A meeting got cancelled and I came home early, hoping to surprise her, but it was me who got the surprise. I walked into what I can only describe as a scene from a porno film. They were both wearing these studded dog collar things and hers was attached to a lead.’

  Jemma gasped. ‘You’re kidding!’

  ‘I wish I was. It gets worse. He was wearing this mask thing with dog ears on it and she was wearing some sort of muzzle. And nothing else. She was on all fours, yelping like a puppy, and he was thrusting into her from behind, barking.’ I shuddered as I said it.

  ‘No!’

  ‘Yep. I’ll just make it clear that I never did anything like that with her. I’ve no idea if it was some kinky little fantasy of hers that she thankfully never shared with me, or whether it was his thing and she was happy to go along with it. Either way, that was some serious messed up shit.’

  ‘I assume that was the end for you both?’ Jemma said.

  ‘Definitely. She moved out that night.’

  ‘Wow! Completely different scenario to how I found out about Scott.’

  ‘Both pretty grim, though,’ I said.

  ‘Did you love her?’

  I thought for a moment. ‘Yes. Or at least I’d thought I had until I met Nikki. No, I did. We had a very different relationship to the one I had with Nikki, which is inevitable as they were very different personalities, but I did love her so I was pretty destroyed by what she did.’

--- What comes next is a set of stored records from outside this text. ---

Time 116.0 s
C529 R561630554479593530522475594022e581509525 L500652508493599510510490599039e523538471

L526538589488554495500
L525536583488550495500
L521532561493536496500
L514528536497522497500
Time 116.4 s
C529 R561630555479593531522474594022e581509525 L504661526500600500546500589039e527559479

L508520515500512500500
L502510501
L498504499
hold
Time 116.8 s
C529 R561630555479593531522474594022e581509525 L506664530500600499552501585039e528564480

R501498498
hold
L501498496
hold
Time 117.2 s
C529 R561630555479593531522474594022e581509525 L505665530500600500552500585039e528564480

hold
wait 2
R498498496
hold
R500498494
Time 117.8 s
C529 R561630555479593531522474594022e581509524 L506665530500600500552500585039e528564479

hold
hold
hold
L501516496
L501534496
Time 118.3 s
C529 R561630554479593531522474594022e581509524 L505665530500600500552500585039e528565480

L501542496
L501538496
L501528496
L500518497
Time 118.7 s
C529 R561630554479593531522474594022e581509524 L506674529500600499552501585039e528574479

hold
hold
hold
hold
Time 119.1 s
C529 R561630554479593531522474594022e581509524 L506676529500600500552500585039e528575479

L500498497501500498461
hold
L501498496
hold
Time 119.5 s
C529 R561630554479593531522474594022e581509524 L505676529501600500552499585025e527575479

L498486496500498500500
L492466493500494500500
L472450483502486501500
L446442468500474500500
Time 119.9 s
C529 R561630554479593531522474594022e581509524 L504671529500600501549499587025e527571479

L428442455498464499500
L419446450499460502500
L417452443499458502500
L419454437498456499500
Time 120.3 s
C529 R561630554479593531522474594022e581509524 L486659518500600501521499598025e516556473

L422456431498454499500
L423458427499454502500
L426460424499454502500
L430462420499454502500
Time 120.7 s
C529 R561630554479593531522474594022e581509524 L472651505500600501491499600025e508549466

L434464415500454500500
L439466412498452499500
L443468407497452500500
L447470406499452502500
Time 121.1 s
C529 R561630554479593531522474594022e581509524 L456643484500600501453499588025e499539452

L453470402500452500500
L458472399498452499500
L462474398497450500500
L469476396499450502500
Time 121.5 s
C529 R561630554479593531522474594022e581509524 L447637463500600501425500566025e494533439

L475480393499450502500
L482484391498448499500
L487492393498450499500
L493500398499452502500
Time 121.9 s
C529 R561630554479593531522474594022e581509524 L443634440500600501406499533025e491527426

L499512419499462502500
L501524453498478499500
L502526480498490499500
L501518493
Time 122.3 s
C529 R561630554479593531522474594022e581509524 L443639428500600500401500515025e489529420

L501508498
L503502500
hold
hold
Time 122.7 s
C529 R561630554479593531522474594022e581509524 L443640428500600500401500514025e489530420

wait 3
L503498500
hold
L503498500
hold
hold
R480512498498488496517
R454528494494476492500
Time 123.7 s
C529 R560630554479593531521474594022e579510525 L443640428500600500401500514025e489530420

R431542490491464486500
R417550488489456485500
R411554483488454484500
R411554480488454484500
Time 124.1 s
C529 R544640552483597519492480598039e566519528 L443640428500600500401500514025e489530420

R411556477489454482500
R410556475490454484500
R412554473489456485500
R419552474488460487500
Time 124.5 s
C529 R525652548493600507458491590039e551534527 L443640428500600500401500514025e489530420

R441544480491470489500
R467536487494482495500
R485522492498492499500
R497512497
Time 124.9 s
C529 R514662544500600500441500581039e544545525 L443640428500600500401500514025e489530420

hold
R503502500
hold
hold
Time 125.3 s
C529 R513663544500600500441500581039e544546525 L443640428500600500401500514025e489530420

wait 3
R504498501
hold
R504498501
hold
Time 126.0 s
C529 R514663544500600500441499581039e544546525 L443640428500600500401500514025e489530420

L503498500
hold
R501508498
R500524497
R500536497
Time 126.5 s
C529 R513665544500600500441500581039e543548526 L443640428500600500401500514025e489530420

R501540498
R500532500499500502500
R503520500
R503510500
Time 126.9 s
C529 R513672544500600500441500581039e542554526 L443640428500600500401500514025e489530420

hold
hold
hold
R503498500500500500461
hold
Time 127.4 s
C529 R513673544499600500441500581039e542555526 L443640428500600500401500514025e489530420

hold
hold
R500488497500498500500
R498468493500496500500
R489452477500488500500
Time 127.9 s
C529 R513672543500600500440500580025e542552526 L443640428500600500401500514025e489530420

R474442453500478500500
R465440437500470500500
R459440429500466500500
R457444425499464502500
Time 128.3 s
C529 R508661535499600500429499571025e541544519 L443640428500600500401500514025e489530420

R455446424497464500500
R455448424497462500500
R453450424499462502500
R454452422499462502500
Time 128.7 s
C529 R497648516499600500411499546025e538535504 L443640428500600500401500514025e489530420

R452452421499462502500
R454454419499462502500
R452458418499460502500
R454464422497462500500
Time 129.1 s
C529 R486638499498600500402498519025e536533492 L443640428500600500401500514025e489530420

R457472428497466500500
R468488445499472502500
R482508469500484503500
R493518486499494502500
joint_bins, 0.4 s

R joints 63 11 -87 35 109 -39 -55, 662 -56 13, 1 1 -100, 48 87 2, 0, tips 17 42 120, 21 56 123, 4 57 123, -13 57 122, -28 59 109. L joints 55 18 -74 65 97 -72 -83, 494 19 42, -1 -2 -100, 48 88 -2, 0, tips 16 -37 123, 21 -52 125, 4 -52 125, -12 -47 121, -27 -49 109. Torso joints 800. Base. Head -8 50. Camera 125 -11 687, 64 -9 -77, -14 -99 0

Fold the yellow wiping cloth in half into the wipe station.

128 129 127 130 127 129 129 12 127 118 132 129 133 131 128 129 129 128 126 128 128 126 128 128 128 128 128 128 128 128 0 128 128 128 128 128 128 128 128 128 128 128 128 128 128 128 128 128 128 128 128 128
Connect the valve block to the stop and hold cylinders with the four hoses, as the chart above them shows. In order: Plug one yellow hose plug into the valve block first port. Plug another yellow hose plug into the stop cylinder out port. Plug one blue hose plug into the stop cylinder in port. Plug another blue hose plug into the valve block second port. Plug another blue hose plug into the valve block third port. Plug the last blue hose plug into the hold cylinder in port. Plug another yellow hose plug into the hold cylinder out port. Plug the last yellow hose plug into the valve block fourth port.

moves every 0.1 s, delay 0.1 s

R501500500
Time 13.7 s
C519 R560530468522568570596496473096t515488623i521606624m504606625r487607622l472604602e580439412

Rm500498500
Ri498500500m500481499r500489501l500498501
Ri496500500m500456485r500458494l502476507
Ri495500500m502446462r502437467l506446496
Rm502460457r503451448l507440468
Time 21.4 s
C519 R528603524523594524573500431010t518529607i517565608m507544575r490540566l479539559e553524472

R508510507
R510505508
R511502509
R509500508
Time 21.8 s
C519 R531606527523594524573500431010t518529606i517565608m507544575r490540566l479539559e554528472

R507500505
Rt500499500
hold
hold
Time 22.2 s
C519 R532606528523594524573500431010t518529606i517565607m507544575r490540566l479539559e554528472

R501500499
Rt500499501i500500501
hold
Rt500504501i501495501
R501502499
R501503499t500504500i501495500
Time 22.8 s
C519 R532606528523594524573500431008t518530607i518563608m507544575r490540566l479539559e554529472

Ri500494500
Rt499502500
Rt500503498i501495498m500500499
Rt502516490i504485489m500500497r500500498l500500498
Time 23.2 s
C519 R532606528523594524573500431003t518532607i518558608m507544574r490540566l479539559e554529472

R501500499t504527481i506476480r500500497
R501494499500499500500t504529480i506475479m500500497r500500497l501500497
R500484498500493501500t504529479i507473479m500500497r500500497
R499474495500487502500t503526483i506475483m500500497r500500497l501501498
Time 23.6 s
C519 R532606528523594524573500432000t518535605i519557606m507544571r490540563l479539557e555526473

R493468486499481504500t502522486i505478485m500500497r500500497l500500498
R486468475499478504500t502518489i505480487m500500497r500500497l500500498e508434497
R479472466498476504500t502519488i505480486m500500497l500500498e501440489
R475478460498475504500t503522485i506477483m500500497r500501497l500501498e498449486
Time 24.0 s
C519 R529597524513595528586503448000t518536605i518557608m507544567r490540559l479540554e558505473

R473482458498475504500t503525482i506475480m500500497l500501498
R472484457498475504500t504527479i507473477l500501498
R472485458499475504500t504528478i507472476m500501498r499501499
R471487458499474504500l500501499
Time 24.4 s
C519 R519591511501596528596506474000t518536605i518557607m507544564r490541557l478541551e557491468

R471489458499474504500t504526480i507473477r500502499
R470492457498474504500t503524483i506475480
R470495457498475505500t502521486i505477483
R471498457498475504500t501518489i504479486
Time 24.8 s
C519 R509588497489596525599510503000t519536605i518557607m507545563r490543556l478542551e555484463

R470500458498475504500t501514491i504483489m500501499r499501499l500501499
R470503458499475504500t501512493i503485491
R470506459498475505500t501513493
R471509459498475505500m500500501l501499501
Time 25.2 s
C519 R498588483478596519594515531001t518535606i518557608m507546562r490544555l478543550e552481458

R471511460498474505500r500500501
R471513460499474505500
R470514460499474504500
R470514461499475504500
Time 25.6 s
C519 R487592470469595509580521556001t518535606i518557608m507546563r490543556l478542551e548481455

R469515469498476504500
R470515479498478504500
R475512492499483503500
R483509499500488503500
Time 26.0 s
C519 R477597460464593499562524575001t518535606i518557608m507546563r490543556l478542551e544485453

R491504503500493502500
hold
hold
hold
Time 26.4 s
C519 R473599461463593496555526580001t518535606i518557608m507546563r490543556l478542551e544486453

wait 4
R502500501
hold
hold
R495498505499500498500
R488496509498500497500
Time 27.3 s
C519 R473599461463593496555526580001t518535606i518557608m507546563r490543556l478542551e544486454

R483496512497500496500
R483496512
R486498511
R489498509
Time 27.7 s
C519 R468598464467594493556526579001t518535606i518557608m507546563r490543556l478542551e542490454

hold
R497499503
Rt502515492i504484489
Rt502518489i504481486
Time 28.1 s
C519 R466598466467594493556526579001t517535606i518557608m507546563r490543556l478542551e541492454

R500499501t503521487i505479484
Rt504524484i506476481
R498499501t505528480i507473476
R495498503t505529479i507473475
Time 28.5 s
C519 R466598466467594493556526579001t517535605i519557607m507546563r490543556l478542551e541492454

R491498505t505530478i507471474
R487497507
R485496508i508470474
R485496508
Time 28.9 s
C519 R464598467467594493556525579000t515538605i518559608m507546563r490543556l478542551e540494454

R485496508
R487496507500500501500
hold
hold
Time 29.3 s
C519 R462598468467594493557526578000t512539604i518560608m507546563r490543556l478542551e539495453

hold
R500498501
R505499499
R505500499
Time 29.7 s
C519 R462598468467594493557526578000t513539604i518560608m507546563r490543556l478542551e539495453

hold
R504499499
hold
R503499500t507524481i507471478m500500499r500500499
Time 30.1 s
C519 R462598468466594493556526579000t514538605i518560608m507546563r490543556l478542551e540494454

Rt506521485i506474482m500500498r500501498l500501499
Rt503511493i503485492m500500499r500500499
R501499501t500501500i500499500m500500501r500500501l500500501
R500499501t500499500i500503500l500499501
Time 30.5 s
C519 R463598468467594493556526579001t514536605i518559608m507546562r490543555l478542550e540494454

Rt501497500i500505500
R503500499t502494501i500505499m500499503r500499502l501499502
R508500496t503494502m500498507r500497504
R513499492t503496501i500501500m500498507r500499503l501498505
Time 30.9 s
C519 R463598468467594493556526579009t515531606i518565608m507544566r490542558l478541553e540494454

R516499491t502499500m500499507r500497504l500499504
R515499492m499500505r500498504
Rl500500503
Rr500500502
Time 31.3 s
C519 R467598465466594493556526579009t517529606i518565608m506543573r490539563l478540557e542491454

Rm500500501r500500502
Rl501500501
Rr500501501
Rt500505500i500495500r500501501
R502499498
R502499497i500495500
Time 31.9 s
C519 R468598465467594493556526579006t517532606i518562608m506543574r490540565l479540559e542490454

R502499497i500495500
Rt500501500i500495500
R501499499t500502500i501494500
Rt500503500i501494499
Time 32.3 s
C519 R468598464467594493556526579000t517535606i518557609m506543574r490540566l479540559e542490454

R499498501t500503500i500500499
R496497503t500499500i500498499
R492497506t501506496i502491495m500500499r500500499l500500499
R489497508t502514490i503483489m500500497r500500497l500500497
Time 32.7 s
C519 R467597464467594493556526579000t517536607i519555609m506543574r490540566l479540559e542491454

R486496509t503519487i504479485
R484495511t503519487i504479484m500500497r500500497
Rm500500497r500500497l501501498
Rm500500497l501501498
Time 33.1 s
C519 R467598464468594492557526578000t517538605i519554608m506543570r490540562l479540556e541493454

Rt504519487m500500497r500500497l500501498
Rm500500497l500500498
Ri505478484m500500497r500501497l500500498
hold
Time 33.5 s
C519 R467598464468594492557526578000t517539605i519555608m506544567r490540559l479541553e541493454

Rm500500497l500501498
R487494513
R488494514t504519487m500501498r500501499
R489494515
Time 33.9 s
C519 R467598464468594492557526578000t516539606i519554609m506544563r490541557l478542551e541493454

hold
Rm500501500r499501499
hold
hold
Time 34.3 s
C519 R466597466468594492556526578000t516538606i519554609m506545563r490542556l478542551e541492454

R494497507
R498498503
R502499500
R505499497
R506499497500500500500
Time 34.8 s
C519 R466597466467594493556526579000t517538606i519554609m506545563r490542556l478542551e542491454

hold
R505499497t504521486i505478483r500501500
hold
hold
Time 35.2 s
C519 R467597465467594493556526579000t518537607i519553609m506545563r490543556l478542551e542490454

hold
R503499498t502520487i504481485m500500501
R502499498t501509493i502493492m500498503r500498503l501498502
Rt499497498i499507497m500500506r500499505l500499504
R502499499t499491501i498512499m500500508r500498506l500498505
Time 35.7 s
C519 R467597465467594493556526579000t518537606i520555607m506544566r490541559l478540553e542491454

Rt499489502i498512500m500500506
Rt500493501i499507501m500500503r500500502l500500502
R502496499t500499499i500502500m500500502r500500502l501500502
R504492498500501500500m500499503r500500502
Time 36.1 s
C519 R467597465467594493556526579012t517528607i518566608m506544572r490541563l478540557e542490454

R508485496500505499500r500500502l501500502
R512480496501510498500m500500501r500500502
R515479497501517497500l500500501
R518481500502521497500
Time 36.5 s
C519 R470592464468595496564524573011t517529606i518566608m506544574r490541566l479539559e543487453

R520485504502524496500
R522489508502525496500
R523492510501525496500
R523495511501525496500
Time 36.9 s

  ‘Would you have taken her back?’

  ‘No. There was no way I could trust her after what I caught her doing and, without trust, there was no future for us. I’d have been questioning every text she sent, every phone call she made, every night out she supposedly had with the girls. I’d have worried about her at work too because plenty of gossip came to light about what she got up to in her breaks. If I’d taken her back, there’d have been jealousy, arguments, name-calling. It would have turned nasty.’ I took a sideways glance at Jemma. She was nodding her head thoughtfully.